Social Science Research Unit , UCL Institute of Education , London , UK.
Department of Practice and Policy , UCL School of Pharmacy , London , UK.
BMJ Open Diabetes Res Care. 2015 Apr 28;3(1):e000065. doi: 10.1136/bmjdrc-2014-000065. eCollection 2015.

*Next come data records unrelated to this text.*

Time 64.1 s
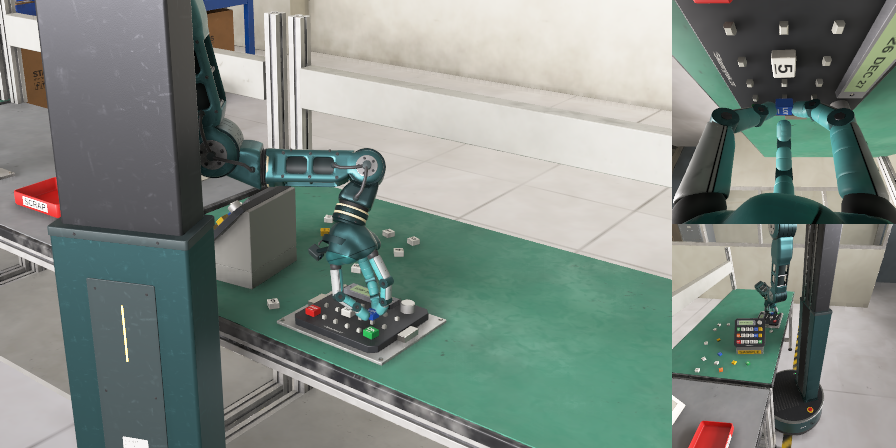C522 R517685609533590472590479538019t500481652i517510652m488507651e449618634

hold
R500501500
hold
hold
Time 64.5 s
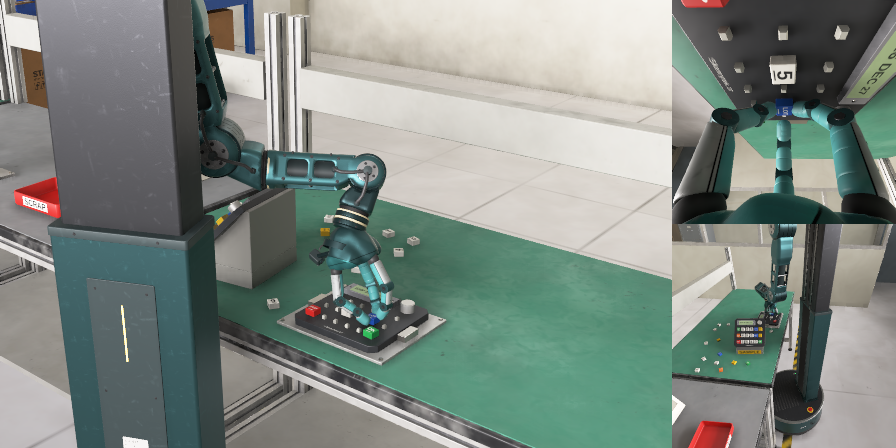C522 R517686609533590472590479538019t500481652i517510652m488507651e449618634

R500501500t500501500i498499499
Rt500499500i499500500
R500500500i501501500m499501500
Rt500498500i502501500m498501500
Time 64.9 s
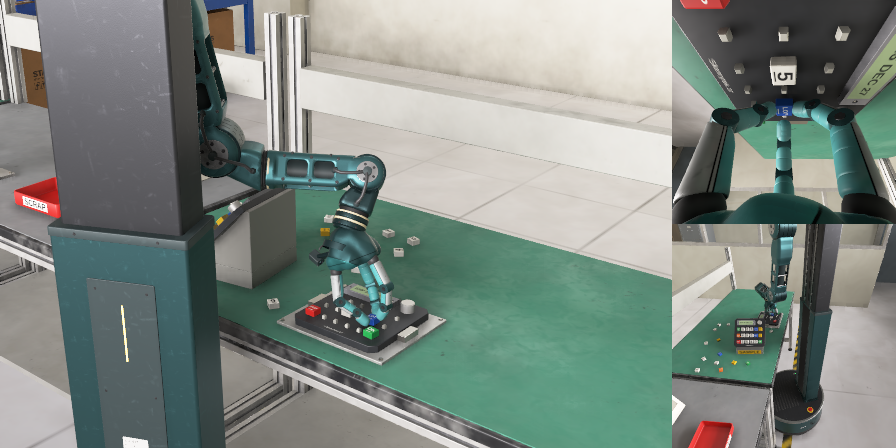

There is recognition of an urgent need for clinic-based interventions for young people with type 1 diabetes mellitus that improve glycemic control and quality of life. The Child and Adolescent Structured Competencies Approach to Diabetes Education (CASCADE) is a structured educational group program, using psychological techniques, delivered primarily by diabetes nurses. Composed of four modules, it is designed for children with poor diabetic control and their parents. A mixed methods process evaluation, embedded within a cluster randomized control trial, aimed to assess the feasibility, acceptability, fidelity, and perceived impact of CASCADE.
28 pediatric diabetes clinics across England participated and 362 children aged 8-16 years, with type 1 diabetes and a mean glycosylated hemoglobin (HbA1c) of 8.5 or above, took part. The process evaluation used a wide range of research methods.
Of the 180 families in the intervention group, only 55 (30%) received the full program with 53% attending at least one module. Only 68% of possible groups were run. Staff found organizing the groups burdensome in terms of arranging suitable dates/times and satisfactory group composition. Some staff also reported difficulties in mastering the psychological techniques. Uptake, by families, was influenced by the number of groups run and by school, work and other commitments. Attendees described improved: family relationships; knowledge and understanding; confidence; motivation to manage the disease. The results of the trial showed that the intervention did not significantly improve HbA1c at 12 or 24 months.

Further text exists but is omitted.